Use the vector engine to query the texts whose feature vectors are the most similar to the query vector from the document library.
Examples
Randomly select a data entry as the query text. In this example, "What courses must be taken along with CA course?" is used. The system can find the most similar texts from the AnalyticDB for PostgreSQL vector database in an accurate manner.
def query_analyticdb(collection_name, query, query_embedding, top_k=20):
# Specify a vector index column.
vector_col="vector"
# Specify a query SQL statement.
query_sql = f"""
SELECT id, sentence, dp_distance({vector_col},Array{query_embedding}::real[]) AS similarity
FROM {collection_name}
ORDER BY {vector_col} <-> Array{query_embedding}::real[]
LIMIT {top_k};
"""
# Execute the query to display the query results.
connection = psycopg2.connect(
host=os.environ.get("PGHOST", "localhost"),
port=os.environ.get("PGPORT", "5432"),
database=os.environ.get("PGDATABASE", "postgres"),
user=os.environ.get("PGUSER", "user"),
password=os.environ.get("PGPASSWORD", "password")
)
cursor = connection.cursor()
cursor.execute(query_sql)
results = cursor.fetchall()
connection.close()
return results
# Specify a query text.
query = "What courses must be taken along with CA course?"
# Obtain the feature vectors of the query text.
query_vector=model.encode(query)
print('query: {}'.format(query))
query_results = query_analyticdb('articles', query, query_vector.tolist(), 10)
for i, result in enumerate(query_results):
print(f"{i + 1}. {result[1]} (Score: {round(result[2], 2)})")
Sample result:
query: What courses must be taken along with CA course?
1. What courses must be taken along with CA course? (Score: 1.0)
2. What is the best combination of courses I can take up along with CA to enhance my career? (Score: 0.81)

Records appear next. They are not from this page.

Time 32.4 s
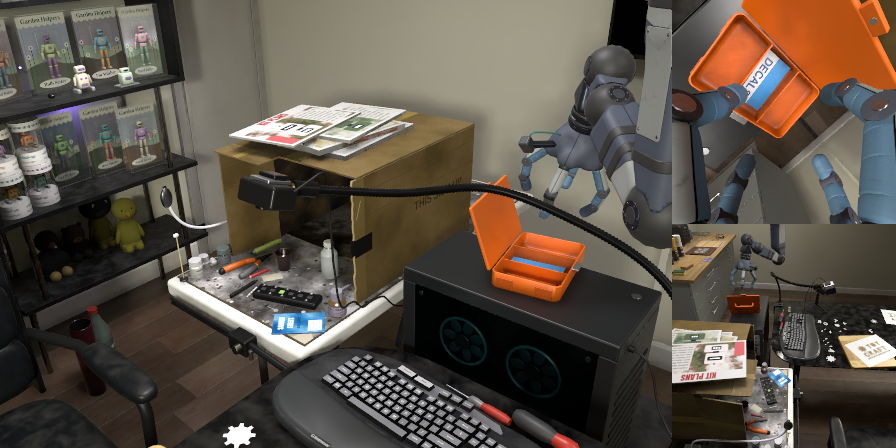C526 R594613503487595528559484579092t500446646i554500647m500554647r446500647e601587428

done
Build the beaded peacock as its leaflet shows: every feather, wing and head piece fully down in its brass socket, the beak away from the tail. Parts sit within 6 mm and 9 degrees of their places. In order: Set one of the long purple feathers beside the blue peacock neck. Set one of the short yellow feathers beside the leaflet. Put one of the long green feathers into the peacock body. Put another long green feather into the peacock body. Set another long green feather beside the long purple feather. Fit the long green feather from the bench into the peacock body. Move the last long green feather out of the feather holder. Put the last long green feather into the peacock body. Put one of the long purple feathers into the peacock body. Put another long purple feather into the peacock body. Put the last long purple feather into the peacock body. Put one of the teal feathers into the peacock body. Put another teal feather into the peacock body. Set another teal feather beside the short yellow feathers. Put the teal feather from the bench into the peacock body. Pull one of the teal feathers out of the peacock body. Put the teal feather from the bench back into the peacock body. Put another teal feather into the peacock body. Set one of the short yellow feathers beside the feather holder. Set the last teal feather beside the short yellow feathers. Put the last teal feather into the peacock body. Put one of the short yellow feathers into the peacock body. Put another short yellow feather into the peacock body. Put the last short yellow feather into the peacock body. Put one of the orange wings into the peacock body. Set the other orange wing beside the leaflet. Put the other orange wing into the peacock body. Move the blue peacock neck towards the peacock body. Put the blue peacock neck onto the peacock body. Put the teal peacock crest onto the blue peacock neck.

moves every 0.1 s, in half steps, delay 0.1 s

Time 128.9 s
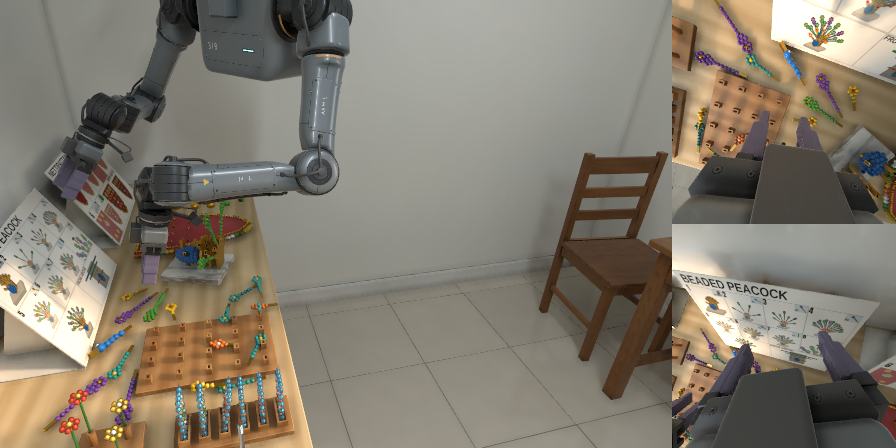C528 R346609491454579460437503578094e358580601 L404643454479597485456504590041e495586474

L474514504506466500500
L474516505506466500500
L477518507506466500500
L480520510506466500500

3. Is it possible to do CA after 12th Science? (Score: 0.66)
4. What are common required and elective courses in philosophy? (Score: 0.56)
5. What are common required and elective courses in agriculture? (Score: 0.56)
6. Which course is better in NICMAR? (Score: 0.53)
7. Suggest me some free online courses that provides certificates? (Score: 0.52)
8. I have only 2 months for my CA CPT exams how do I prepare? (Score: 0.51)
9. I want to crack CA CPT in 2 months. How should I study? (Score: 0.5)
10. How one should know that he/she completely prepare for CA final exam? (Score: 0.48)
You can continue to select other texts that you want to query. After you query texts, you can delete the document library and the index to release resources.
# Specify an SQL statement to delete the document library.
drop_table_sql = '''drop table public.articles;'''
cursor.execute(drop_table_sql)
connection.commit()
connection.close()